You’ll need to set up custom.js as an extra_module_url option in config/configuration.yaml:

frontend:
  extra_module_url:
    - /local/custom.js

Then you can add this JS to www/custom.js:

// Persistent settings across multiple devices / sessions
// ------------------------------------------------------
(function () {
  // Visit /profile?edit=1 to change your settings, then update them here.
  const settings = {
    defaultPanel: '"lovelace"',
    dockedSidebar: '"docked"',
    enableShortcuts: "true",
    hiddenTabs: "{}",
    selectedLanguage: "null",
    selectedTheme: '{"dark":true}',
    sidebarHiddenPanels: '[]',
    sidebarPanelOrder:
      '["lovelace","hacs","logbook", "..."]',
    suspendWhenHidden: "true",
    vibrate: "true",
  };
  let settingsUpdated = false;
  const currentSettings = {};
  Object.keys(settings).forEach((key) => {
    currentSettings[key] = localStorage.getItem(key);
    if (currentSettings[key] !== settings[key]) {
      localStorage.setItem(key, settings[key]);
      settingsUpdated = true;
    }
  });
  const urlSearchParams = new URLSearchParams(location.search);
  if (!settingsUpdated) {
    console.log("Settings are up to date.");
    return;
  }
  if (urlSearchParams.get("edit") === "1") {
    console.warn(
      "Settings updated:\n",
      JSON.stringify(currentSettings, null, 2)
    );
  } else {
    console.warn("Settings updated, reloading page...");
    location.reload();
  }
})();

Now you can visit /profile?edit=1 to change your settings. Once you’re finished, open the developer tools and reload the page (make sure you uncheck “Disable cache” in the Network tab). You’ll see your updated settings in the logs:

Copy this and paste it into custom.js, then refresh the page. You should now see Settings are up to date. in the logs. Now your settings will be restored automatically whenever you sign in.

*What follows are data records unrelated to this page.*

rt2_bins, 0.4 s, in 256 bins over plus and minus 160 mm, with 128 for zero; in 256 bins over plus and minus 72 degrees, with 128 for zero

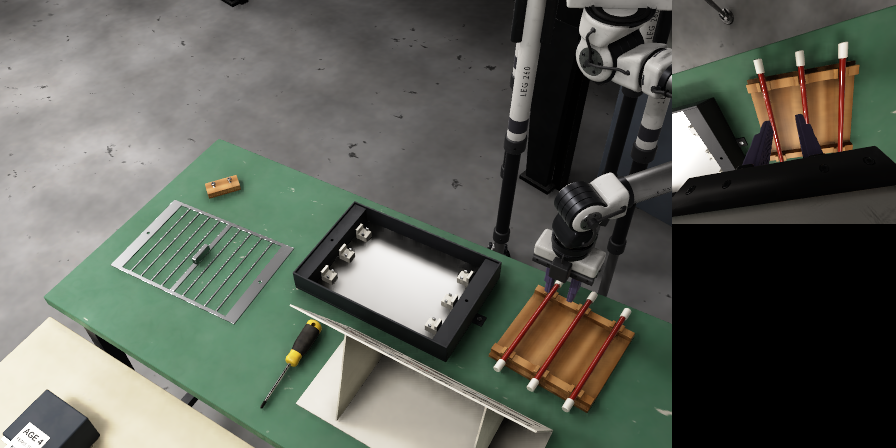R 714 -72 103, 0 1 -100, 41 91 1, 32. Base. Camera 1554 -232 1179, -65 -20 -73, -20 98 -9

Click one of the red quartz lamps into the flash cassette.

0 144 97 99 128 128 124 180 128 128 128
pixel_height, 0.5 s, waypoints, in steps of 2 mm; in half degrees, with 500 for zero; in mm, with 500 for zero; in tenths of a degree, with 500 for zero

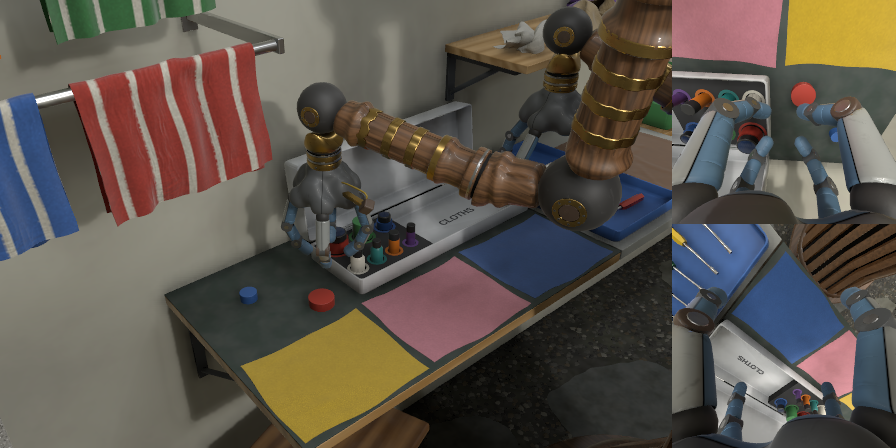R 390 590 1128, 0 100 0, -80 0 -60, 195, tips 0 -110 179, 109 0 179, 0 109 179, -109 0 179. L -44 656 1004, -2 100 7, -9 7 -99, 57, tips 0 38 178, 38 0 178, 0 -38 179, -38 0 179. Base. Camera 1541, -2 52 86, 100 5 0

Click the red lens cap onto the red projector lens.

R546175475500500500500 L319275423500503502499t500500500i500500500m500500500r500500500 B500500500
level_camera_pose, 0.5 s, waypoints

Note: The same settings will be used by all users. I couldn’t figure out how to get the current user ID.

This will also be really nice for my wall-mounted dashboards, I couldn’t figure out any other way to set the dark theme by default. People have been complaining about that for years as well

7 Likes

I realize we are a long way from the month of WTH, but this issue of user management and ability of the administrator to manage what each user sees regardless of what device/browser they log into is pretty fundamental to having Home Assistant work for multiple users. Splitting what is stored on the frontend profile and the server profile may be a bit of work, but is fundamental for user management.

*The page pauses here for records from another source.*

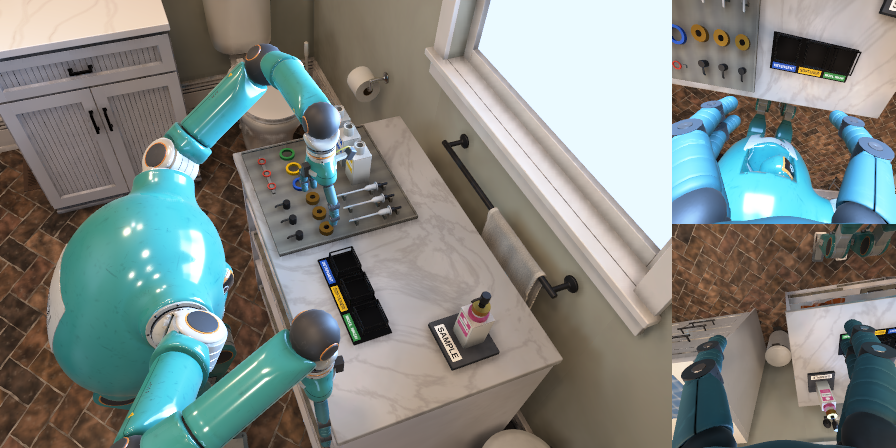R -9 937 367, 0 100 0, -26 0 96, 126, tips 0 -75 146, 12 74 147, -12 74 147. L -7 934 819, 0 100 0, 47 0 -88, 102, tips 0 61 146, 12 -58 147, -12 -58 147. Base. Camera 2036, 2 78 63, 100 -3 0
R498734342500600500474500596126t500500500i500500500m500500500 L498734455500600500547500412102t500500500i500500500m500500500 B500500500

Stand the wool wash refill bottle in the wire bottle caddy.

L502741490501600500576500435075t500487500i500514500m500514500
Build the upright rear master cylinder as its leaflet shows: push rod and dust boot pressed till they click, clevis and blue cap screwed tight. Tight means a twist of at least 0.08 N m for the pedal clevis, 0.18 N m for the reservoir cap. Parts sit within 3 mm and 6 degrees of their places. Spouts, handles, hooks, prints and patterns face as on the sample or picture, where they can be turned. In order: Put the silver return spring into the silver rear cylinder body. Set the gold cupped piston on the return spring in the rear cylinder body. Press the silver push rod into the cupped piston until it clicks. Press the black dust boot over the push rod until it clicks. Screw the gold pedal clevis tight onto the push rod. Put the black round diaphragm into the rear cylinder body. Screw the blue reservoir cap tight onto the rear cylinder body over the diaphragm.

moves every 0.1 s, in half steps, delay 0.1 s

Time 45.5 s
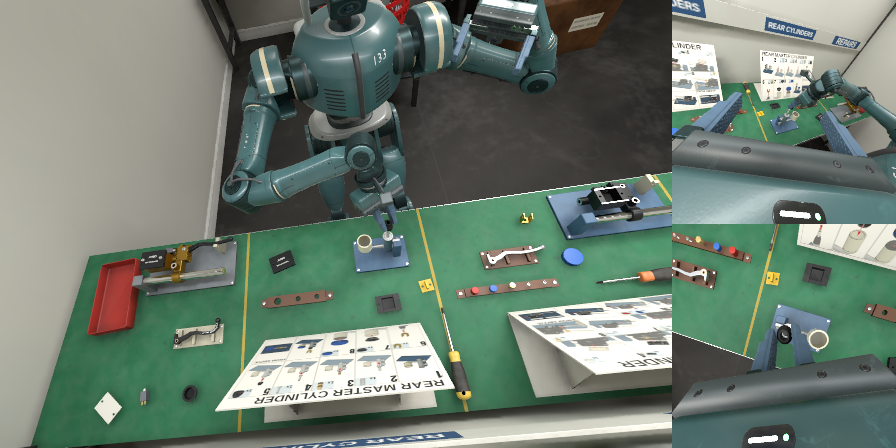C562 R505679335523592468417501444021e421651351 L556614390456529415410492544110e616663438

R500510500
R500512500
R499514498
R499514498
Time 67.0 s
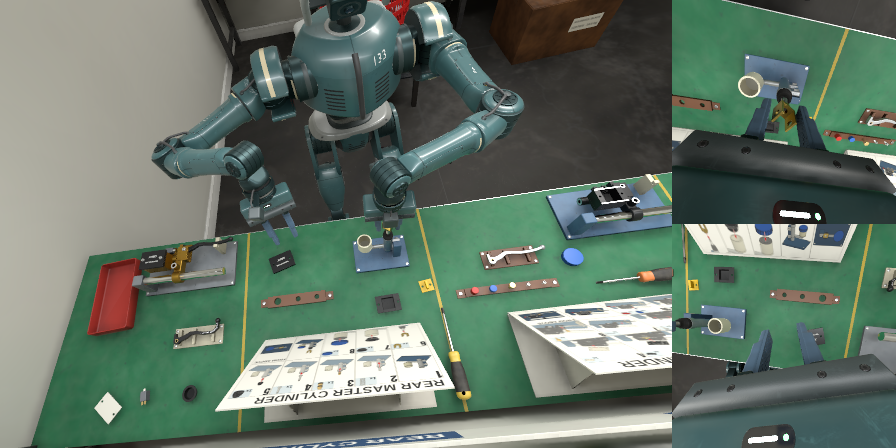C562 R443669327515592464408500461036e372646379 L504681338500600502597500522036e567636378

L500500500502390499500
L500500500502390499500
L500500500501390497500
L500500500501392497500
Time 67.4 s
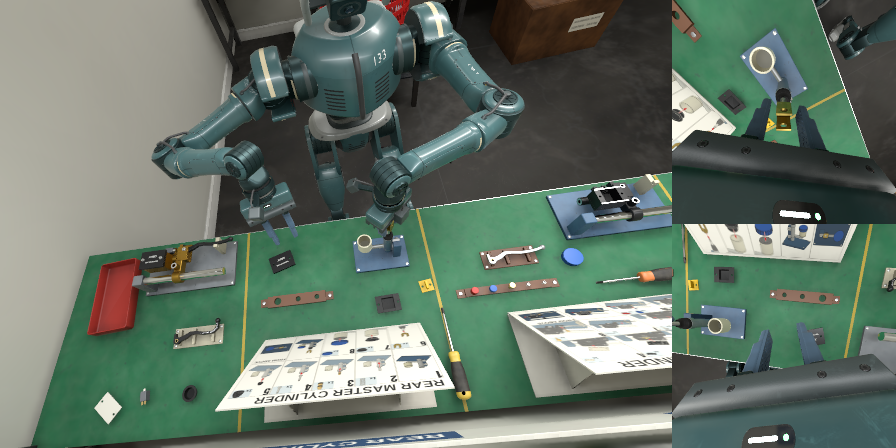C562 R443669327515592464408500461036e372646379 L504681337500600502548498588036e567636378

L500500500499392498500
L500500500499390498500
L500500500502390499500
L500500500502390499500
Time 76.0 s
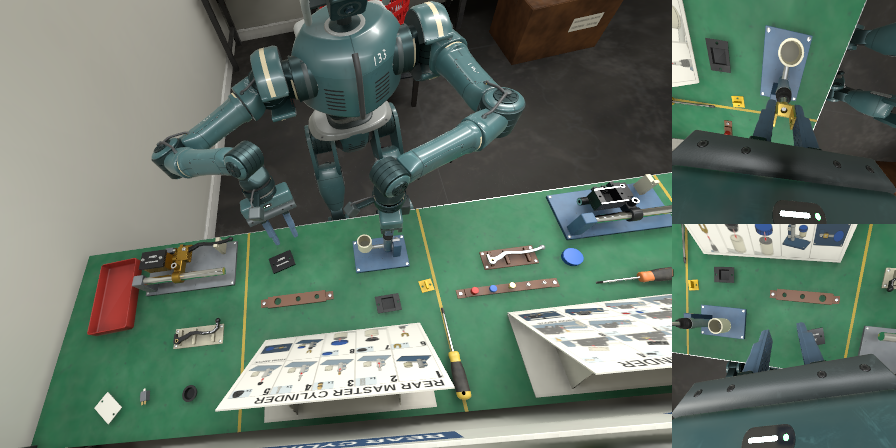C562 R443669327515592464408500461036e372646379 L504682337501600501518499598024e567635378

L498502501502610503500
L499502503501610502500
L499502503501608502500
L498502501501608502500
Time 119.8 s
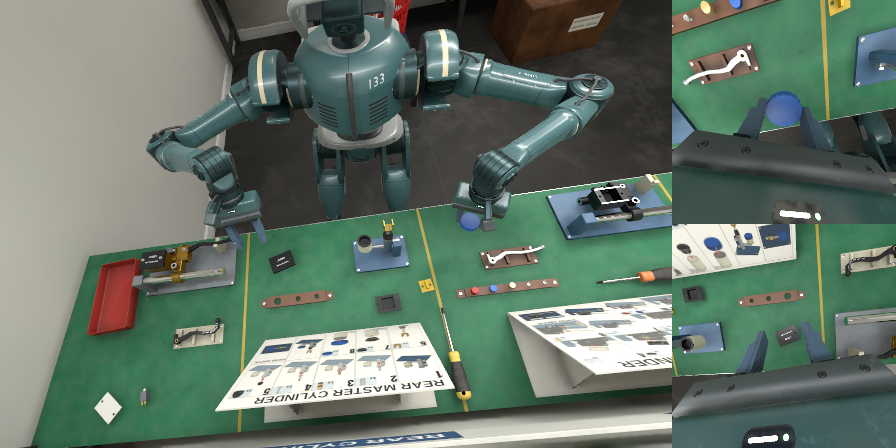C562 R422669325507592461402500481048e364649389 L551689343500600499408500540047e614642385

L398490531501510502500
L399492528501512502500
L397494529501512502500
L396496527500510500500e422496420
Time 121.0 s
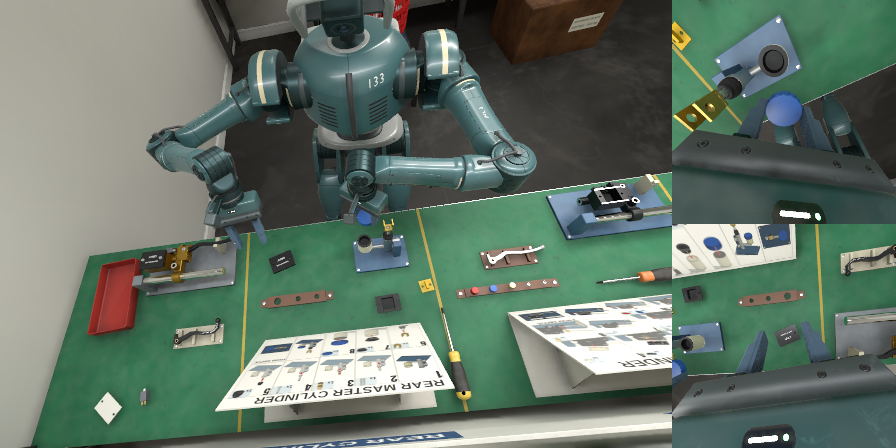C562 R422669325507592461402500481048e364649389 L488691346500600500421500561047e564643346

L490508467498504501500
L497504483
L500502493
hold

In my case, I really would like to have my “guest” account show only what I want it to. I can control that to some extent by putting the guest dashboard in overview. However, I also want to hide the sidebar but it always defaults to on when a user signs in from a new browser. Having my home automation system usable by guests with little intervention on my part is the goal.

3 Likes

Hi @ndbroadbent, what a solution haha! Quite unfortunate that this is not (yet) configurable within HA itself, but still, thanks a lot.

I made a Custom Card with some inspiration from this post. It’s been working good so far. If everyone wants to try: GitHub - ajagnanan/lovelace-settings-sync: Home Assistant Settings Sync

2 Likes

Now 2023.11, and user settings are not possible to save across devices, there must be a good reason for this?